Anticoagulation with warfarin can also be monitored by patients at home. International guidelines on home testing were published in 2005. The guidelines stated:
A 2006 systematic review and meta-analysis of 14 randomized trials showed home testing led to a reduced incidence of complications, and improved the time in the therapeutic range.

Alternative anticoagulants

In some countries, other coumarins are used instead of warfarin, such as acenocoumarol and phenprocoumon. These have a shorter or longer half-life, and are not completely interchangeable with warfarin. Several types of anticoagulant drugs offering the efficacy of warfarin without a need for monitoring, such as dabigatran, apixaban, edoxaban, and rivaroxaban, have been approved in a number of countries for classical warfarin uses. Complementing these drugs are reversal agents available for dabigatran, and for apixaban, and rivaroxaban. Andexanet alfa is suggested for edoxaban, but use of it is considered off label due to limited evidence. A reversal agent for dabigatran, apixaban, edoxaban, and rivaroxaban is in development.

Contraindications

All anticoagulants are generally contraindicated in situations in which the reduction in clotting that they cause might lead to serious and potentially life-threatening bleeds. This includes people with active bleeding conditions, or disease states with increased risk of bleeding. For patients undergoing surgery, treatment with anticoagulants is generally suspended. Similarly, spinal and lumbar puncture carry increased risk, so treatment is suspended prior to these procedures.
Warfarin should not be given to people with heparin-induced thrombocytopenia until platelet count has improved or normalised. Warfarin is usually best avoided in people with protein C or protein S deficiency, as these thrombophilic conditions increase the risk of skin necrosis, which is a rare but serious side effect associated with warfarin.

Pregnancy

Warfarin is contraindicated in pregnancy, as it passes through the placental barrier and may cause bleeding in the fetus; warfarin use during pregnancy is commonly associated with spontaneous abortion, stillbirth, neonatal death, and preterm birth. Coumarins are also teratogens, that is, they cause birth defects; the incidence of birth defects in infants exposed to warfarin in utero appears to be around 5%, although higher figures have been reported in some studies. Depending on when exposure occurs during pregnancy, two distinct combinations of congenital abnormalities can arise.

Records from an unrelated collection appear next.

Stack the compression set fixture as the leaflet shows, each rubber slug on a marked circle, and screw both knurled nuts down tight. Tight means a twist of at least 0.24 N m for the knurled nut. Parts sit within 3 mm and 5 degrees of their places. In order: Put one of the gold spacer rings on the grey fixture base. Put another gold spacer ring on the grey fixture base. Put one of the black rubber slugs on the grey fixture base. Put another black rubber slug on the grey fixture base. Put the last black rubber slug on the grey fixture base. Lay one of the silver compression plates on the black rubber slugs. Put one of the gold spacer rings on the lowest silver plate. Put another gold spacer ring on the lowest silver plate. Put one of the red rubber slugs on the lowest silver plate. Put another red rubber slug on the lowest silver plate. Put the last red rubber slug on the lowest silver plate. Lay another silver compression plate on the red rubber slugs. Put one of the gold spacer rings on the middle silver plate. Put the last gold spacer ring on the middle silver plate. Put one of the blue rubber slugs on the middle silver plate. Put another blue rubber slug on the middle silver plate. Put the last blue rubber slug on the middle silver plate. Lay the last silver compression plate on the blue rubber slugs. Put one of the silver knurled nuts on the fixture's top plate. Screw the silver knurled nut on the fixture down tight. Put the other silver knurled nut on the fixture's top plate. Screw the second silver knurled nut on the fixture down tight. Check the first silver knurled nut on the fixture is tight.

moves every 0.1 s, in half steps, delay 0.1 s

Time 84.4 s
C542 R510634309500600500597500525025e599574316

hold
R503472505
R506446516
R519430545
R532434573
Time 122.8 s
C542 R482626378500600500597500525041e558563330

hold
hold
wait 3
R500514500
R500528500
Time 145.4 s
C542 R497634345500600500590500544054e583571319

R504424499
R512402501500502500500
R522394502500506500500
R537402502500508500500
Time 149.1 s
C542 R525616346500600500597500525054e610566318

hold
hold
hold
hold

First trimester of pregnancy

Usually, warfarin is avoided in the first trimester, and a low-molecular-weight heparin such as enoxaparin is substituted. With heparin, risks of maternal haemorrhage and other complications are still increased, but heparins do not cross the placental barrier, so do not cause birth defects. Various solutions exist for the time around delivery.
When warfarin is given during the first trimester—particularly between the sixth and ninth weeks of pregnancy—a constellation of birth defects known variously as fetal warfarin syndrome, warfarin embryopathy, or coumarin embryopathy can occur. FWS is characterized mainly by skeletal abnormalities, which include nasal hypoplasia, a depressed or narrowed nasal bridge, scoliosis, and calcifications in the vertebral column, femur, and heel bone, which show a peculiar stippled appearance on X-rays. Limb abnormalities, such as brachydactyly or underdeveloped extremities, can also occur. Common nonskeletal features of FWS include low birth weight and developmental disabilities.

Second trimester and later

Warfarin administration in the second and third trimesters is much less commonly associated with birth defects, and when they do occur, are considerably different from FWS. The most common congenital abnormalities associated with warfarin use in late pregnancy are central nervous system disorders, including spasticity and seizures, and eye defects. Because of such later pregnancy birth defects, anticoagulation with warfarin poses a problem in pregnant women requiring warfarin for vital indications, such as stroke prevention in those with artificial heart valves.
Warfarin may be used in lactating women who wish to breastfeed their infants. Available data does not suggest that warfarin crosses into the breast milk. Similarly, INR levels should be checked to avoid adverse effects.